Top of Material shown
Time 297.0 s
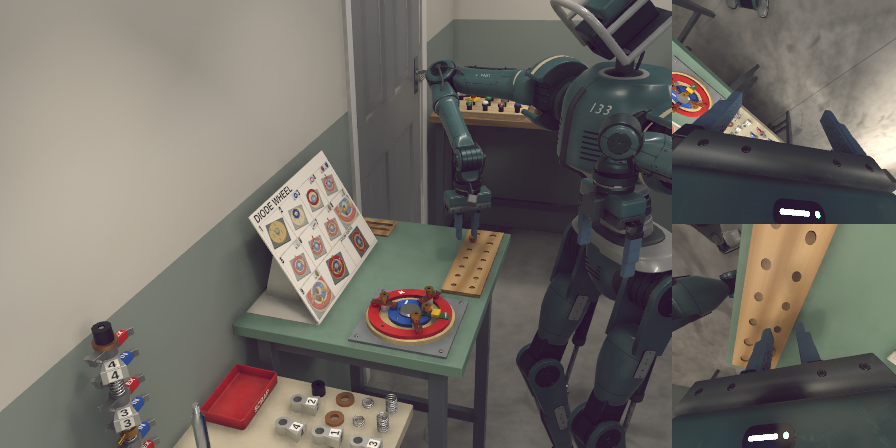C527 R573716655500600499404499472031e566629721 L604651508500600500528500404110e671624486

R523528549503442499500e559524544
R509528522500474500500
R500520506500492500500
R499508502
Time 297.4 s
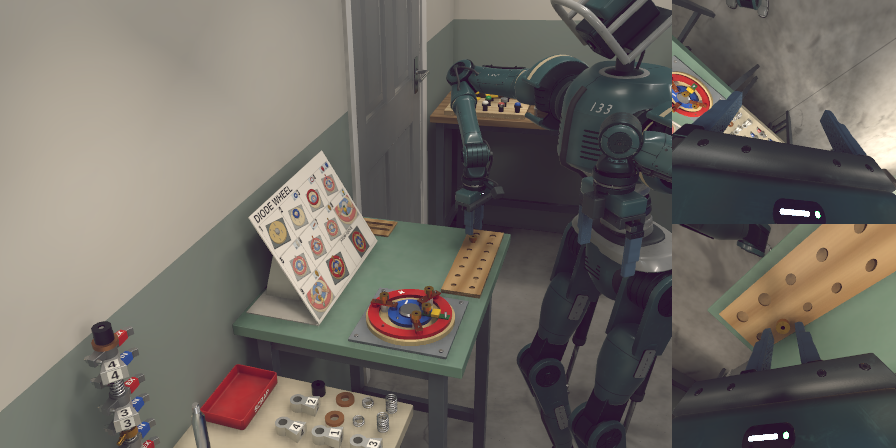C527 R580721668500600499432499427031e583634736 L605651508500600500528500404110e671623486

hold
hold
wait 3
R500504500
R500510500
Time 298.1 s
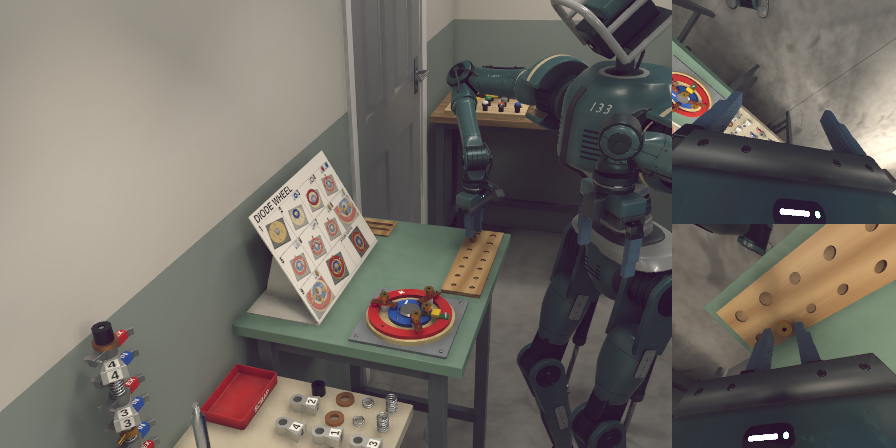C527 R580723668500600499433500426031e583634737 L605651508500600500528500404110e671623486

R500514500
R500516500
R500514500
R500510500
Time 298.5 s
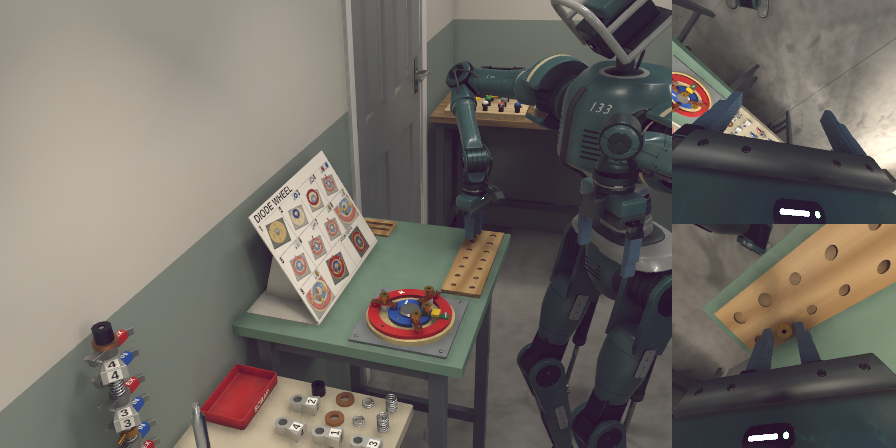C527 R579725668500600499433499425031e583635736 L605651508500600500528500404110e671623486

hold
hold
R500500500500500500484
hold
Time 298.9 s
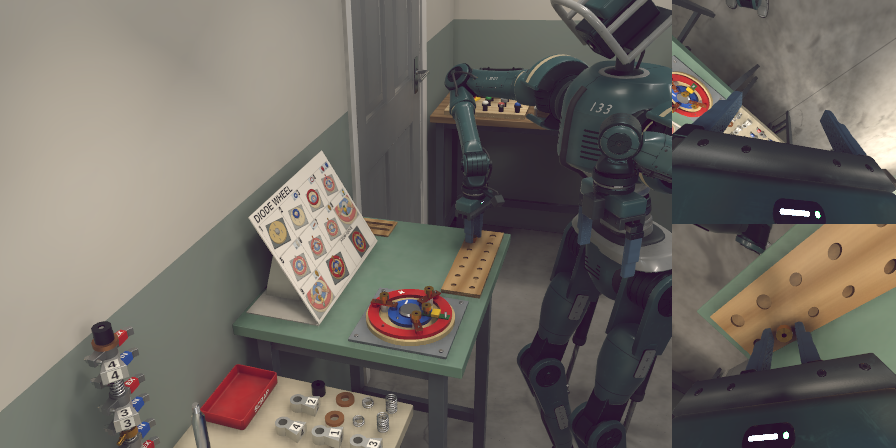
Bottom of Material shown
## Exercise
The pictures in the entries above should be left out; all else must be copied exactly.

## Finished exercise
Time 297.0 s
C527 R573716655500600499404499472031e566629721 L604651508500600500528500404110e671624486

R523528549503442499500e559524544
R509528522500474500500
R500520506500492500500
R499508502
Time 297.4 s
C527 R580721668500600499432499427031e583634736 L605651508500600500528500404110e671623486

hold
hold
wait 3
R500504500
R500510500
Time 298.1 s
C527 R580723668500600499433500426031e583634737 L605651508500600500528500404110e671623486

R500514500
R500516500
R500514500
R500510500
Time 298.5 s
C527 R579725668500600499433499425031e583635736 L605651508500600500528500404110e671623486

hold
hold
R500500500500500500484
hold
Time 298.9 s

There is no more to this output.